British MPs sanctioned by China denounce parliament’s new TikTok account
LONDON — Senior Conservative politicians who have been sanctioned by China are demanding that the U.K. parliament takes down its newly created TikTok account.
Senior MPs and members of the House of Lords laid into parliamentary authorities for setting up an account on the social media platform, which is owned by Chinese technology company ByteDance.
Tom Tugendhat, the former Tory leadership candidate and chairman of the foreign affairs select committee, Iain Duncan Smith, the former Conservative leader, and Nus Ghani, a vice chair of the party’s powerful 1922 committee of backbenchers, are among those calling for the account to be taken down over fears that TikTok user data is transferred to China.
In a joint letter sent on Wednesday to the speakers of the House of Commons and the House of Lords — and seen by POLITICO’s London Playbook — the politicians said they were “surprised and disappointed” with the decision to set up the account.
They said that under the National Intelligence law passed in 2017, companies are required to yield data to government authorities upon request. They expressed doubt over a TikTok executive’s reassurances to parliament in 2021 that its user data is not shared with ByteDance in China.
“The prospect of Xi Jinping’s government having access to personal data on our children’s phones ought to be a cause for major concern,” the letter said. It urged parliamentary authorities to take down the account “until credible assurances can be given that no data whatsoever can be transferred to China.”
The Chinese government sanctioned Tugendhat, Ghani and Duncan-Smith among others last year, claiming they had “maliciously spread lies and disinformation” about human rights abuses.
The U.K. parliament launched its new account this week, urging people to follow it “for news and behind-the-scenes content from the Elizabeth Tower.” TikTok allows users to post short videos, often overlaid with music.
Ghani, a member of the Inter-Parliamentary Alliance on China, said: “We can’t have parliament becoming a client of an app which sends data to a government which has sanctioned it. And we certainly can’t allow parliament to become a client of an app whose executives may have misled it.”
Committee grilling
MPs on the business, energy and industrial strategy (BEIS) committee are currently fixing a date for TikTok executives to appear before them and answer fresh questions on where its user data is handled.
Theo Bertram, vice president for government relations and policy for TikTok in Europe, wrote to the committee this month saying the platform had “never been asked to provide TikTok user data to the Chinese government, nor would we if asked.”
Responding to a question on whether ByteDance employees in China can access user data, Bertram said there was “some limited and controlled employee data access,” for example for engineers based in China.
Elizabeth Kanter, TikTok’s director of government relations, told the same committee last year that “none of our user data goes to China” and that “TikTok does not share user data with ByteDance in China.”
Bertram told Tory MP Damian Green during a hearing of the digital, culture, media and sport committee in September 2020 that “no employee in China can access TikTok data in the way that you are suggesting on behalf of the Chinese Communist Party to carry out mass surveillance.”
TikTok maintains that within their wider context those statements were referring to the possibility of data access by the Chinese government, which it says it has never provided, and not employees based in China.
However, BuzzFeed obtained a leaked recording in June revealing that U.S. user data had been accessed repeatedly from China. MPs including Ghani are now accusing TikTok executives of having potentially misled parliament over the matter.

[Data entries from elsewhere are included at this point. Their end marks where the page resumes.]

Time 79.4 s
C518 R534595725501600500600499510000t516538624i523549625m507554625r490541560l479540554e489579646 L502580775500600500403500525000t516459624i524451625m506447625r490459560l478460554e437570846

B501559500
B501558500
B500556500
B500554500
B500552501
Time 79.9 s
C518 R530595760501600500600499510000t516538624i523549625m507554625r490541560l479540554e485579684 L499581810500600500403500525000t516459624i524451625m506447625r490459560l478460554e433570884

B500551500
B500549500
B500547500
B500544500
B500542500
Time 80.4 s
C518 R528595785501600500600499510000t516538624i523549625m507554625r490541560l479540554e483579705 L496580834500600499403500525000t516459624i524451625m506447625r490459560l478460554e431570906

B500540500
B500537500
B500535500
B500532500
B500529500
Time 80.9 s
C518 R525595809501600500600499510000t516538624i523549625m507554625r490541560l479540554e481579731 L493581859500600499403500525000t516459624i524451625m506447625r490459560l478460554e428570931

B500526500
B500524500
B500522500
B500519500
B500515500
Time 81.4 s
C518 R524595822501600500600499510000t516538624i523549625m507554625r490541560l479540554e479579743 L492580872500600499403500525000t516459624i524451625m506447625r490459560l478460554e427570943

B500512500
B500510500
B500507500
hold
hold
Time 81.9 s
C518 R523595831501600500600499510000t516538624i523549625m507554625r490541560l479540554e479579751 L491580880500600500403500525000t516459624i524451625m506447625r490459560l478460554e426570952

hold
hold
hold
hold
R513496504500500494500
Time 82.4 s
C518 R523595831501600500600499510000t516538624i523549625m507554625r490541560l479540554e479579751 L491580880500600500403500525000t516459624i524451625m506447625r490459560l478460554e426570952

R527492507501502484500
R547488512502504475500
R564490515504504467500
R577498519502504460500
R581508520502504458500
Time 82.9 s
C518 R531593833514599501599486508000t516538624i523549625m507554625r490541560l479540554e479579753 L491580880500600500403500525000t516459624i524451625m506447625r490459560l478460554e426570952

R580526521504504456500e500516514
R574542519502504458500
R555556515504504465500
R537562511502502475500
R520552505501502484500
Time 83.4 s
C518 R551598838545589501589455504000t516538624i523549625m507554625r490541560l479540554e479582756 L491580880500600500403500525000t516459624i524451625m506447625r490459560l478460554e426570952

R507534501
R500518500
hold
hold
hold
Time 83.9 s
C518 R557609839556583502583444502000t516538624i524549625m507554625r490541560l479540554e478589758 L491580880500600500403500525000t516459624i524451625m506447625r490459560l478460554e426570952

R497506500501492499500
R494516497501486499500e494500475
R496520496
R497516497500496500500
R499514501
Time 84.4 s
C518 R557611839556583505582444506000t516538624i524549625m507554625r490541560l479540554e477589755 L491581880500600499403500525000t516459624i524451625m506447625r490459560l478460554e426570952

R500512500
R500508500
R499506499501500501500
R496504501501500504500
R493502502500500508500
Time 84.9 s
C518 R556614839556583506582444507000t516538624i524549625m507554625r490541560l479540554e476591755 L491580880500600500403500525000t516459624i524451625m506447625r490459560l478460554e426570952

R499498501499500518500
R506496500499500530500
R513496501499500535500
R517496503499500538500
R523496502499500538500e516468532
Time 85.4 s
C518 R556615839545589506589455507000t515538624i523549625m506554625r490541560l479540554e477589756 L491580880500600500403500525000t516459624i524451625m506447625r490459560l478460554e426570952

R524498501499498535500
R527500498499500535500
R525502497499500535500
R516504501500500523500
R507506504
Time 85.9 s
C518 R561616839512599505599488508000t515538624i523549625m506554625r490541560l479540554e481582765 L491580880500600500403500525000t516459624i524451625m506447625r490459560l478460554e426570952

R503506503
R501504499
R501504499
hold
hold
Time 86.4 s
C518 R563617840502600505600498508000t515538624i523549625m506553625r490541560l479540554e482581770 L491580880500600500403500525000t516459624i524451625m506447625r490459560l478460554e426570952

Tory MP Tim Loughton, crossbench House of Lords member David Alton and Labour peer and barrister Helena Kennedy were also co-signatories of the letter. All were sanctioned by Beijing last year and cannot enter mainland China, Hong Kong or Macau as a result.
A spokesperson for the U.K. parliament said: “We can confirm we have received the letters and will respond in due course. Prior to setting up the new U.K. parliament TikTok account, we undertook all necessary steps to ensure none of our data is at risk. We cannot go into any further detail about these measures for security reasons.”
A spokesperson for TikTok said: “The TikTok platform does not operate in China and we have never provided user data to the Chinese government. U.K. politicians and government departments use TikTok to reach millions of people in an engaging and creative way — we welcome the opportunity to talk directly to the signatories to clarify the factual inaccuracies contained in their letter to the Speakers.”